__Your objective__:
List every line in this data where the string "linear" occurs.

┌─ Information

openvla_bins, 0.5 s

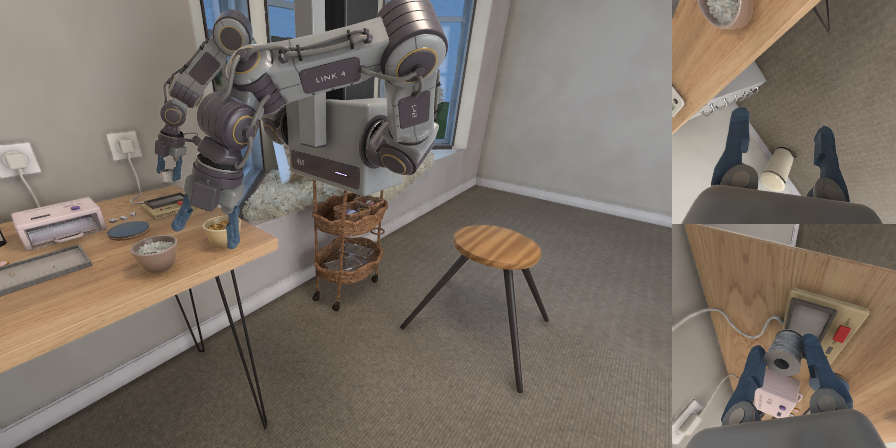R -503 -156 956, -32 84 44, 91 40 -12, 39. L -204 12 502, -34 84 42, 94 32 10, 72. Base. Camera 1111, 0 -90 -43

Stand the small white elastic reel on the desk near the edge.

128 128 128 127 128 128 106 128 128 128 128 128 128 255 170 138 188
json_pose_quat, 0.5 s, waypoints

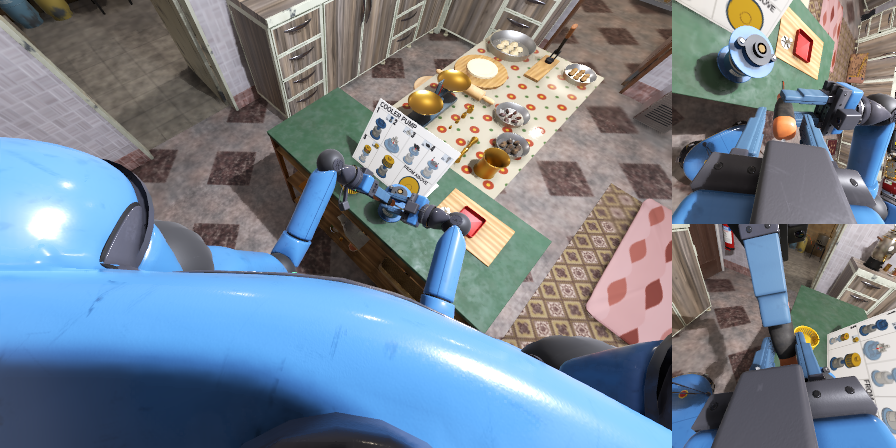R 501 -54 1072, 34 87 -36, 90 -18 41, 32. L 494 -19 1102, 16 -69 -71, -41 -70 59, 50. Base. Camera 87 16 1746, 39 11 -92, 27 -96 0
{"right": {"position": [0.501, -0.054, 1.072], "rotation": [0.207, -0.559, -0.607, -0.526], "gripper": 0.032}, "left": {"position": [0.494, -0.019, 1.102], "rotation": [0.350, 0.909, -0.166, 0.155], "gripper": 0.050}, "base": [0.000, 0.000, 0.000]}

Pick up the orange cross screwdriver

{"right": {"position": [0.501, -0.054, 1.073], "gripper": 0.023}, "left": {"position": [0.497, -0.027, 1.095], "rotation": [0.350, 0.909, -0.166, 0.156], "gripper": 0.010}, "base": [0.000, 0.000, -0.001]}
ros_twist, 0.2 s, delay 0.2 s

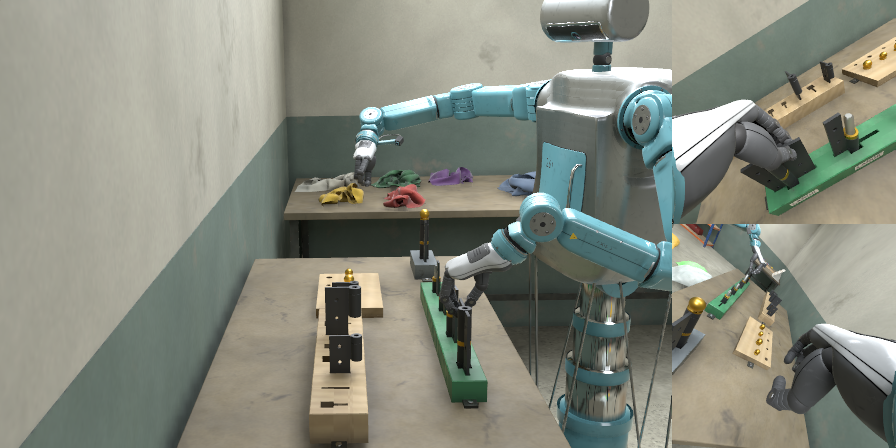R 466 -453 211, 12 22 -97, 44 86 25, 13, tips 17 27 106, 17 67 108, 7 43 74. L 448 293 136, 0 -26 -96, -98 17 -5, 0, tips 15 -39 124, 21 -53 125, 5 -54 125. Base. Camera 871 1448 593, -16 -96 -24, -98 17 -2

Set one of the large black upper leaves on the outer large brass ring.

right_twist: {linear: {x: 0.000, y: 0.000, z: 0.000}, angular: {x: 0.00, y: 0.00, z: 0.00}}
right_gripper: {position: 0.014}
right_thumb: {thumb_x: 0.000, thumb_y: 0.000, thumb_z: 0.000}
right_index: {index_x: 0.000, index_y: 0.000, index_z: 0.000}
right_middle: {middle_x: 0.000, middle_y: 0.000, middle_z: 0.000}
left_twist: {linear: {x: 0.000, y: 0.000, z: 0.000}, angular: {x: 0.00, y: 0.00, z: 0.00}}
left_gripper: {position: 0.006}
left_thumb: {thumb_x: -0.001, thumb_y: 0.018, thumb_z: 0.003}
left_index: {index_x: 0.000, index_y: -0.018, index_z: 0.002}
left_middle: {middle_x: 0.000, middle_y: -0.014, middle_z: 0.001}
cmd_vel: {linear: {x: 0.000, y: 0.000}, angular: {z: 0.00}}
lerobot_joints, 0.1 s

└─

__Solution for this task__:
right_twist: {linear: {x: 0.000, y: 0.000, z: 0.000}, angular: {x: 0.00, y: 0.00, z: 0.00}}
left_twist: {linear: {x: 0.000, y: 0.000, z: 0.000}, angular: {x: 0.00, y: 0.00, z: 0.00}}
cmd_vel: {linear: {x: 0.000, y: 0.000}, angular: {z: 0.00}}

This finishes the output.